« Au début il n’y avait rien. Mais dans ce rien il y avait déjà tout ! » Voici le narrateur qui se présente à nous, un narrateur étonnant puisque c’est l’uranium qui s’adresse directement au lecteur. Car le sujet de ce roman graphique , tout comme son titre l’annonce, c’est le cheminement qui va conduire à l’invention de la bombe atomique grâce à cet uranium qui nous prend à témoin tout le long du récit, nous exprimant le souhait de voir toute sa puissance libérée.
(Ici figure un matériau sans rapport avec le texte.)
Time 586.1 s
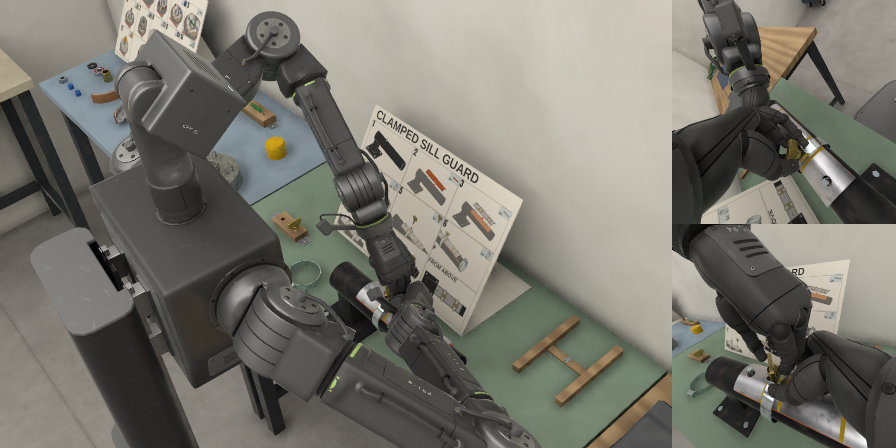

De ce parti pris original, Didier Alcante avec comme co-scénariste Laurent-Frédéric Bollé, en tire un roman graphique d’une longueur exceptionnelle de plus de 400 pages. Y sont retracés le parcours de l’humanité ayant permis les premières découvertes jusqu’au sujet cœur du livre : la mise au point et l’utilisation de la bombe atomique à Hiroshima le 6 mai 1945. Ici se pose la question de la transposition pour un public de néophytes d’un vocabulaire scientifique qui pourra en dérouter plus d’un même si l’attrait des choix narratifs et des dessins permettent de suivre les avancées des chercheurs.
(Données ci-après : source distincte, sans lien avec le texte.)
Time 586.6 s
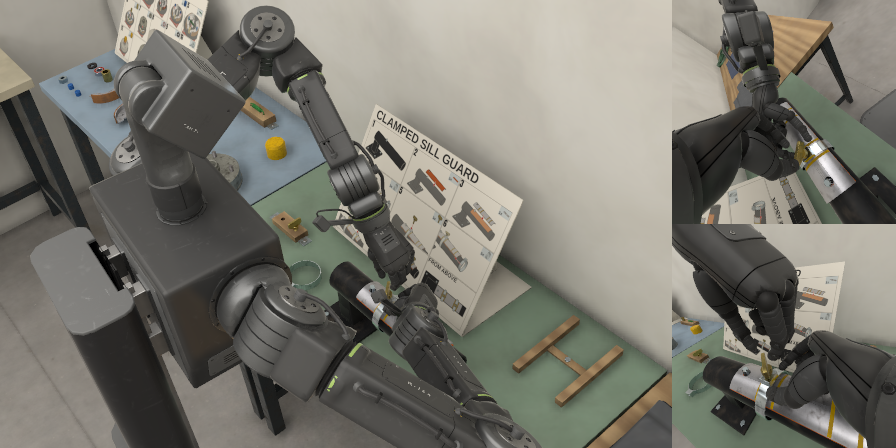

La guerre et sa préparation étant l’arrière fond des premières recherches, le conflit prend rapidement le devant de la scène et impose aux scientifiques son propre calendrier, fait d’échéances à tenir et d’impératifs stratégiques. L’uranium n’est plus un sujet de recherches mais une arme à développer plus rapidement que l’ennemi ou que de ses propres alliés. Nous suivons donc une multiplicité de personnages, des scientifiques, des hommes politiques, des militaires ou des anonymes dans cette course éperdue vers la possession de cette arme si convoitée. Le rythme du récit est ainsi découpé en épisodes parfois très (trop) courts avec de temps en temps un effet zapping entre les différents protagonistes.
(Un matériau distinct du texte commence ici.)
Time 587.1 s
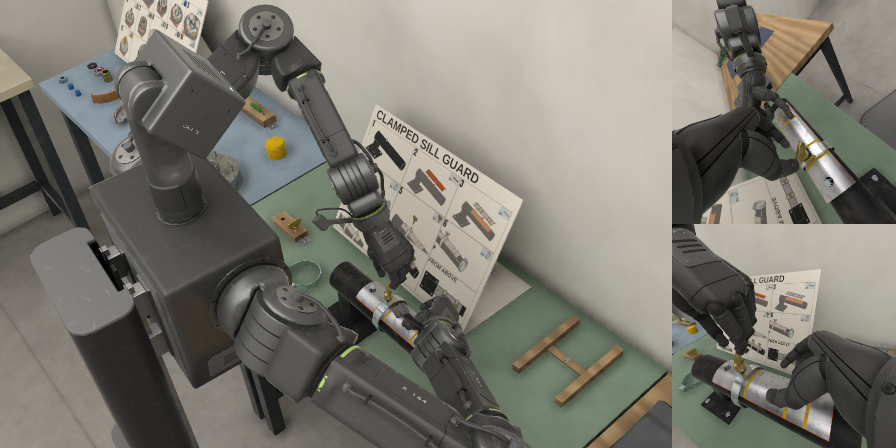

L’aspect le plus intéressant de ce roman graphique est la mise en avant de l’individualité des personnages, aux profils complexes où les ambitions personnelles s’entrechoquent face au poids des événements de la Seconde Guerre mondiale et de la Guerre froide qui se profile déjà à l’horizon. Une histoire d’hommes où se posent en permanence les questions de morale, de contentement de la hiérarchie et du sens que l’on donne à son travail. Face à la violence des événements de la Seconde Guerre mondiale, les scénaristes mettent en avant les choix qui s’offrent aux individus même si le plus souvent c’est le cynisme qui l’emporte. Ce cynisme qui est à son apogée lorsque le roman évoque l’utilisation de la bombe à Hiroshima, en mettant en parallèle les dessins crûs des corps calcinés et la satisfaction américaine face à la réussite de cette opération militaire. Plus que les conséquences de l’utilisation de la première bombe atomique, il s’agit ici de raconter l’amont. Même si en fin de roman un retour très appréciable est fait sur les personnages évoqués et sur leur vie à venir une fois la bombe utilisée.
Les dessins de Denis Rodier, en blanc et noir et le choix des silences dans de nombreuses scènes permettent au lecteur de plonger dans ces événements dans leur horreur et leur complexité.
Pour le lecteur en soif d’informations complémentaires, une bibliographie très fournie en fin de roman permettra d’approfondir les thèmes évoqués.
Un roman riche, dense, nourrissant une réflexion sur un sujet encore d’actualité.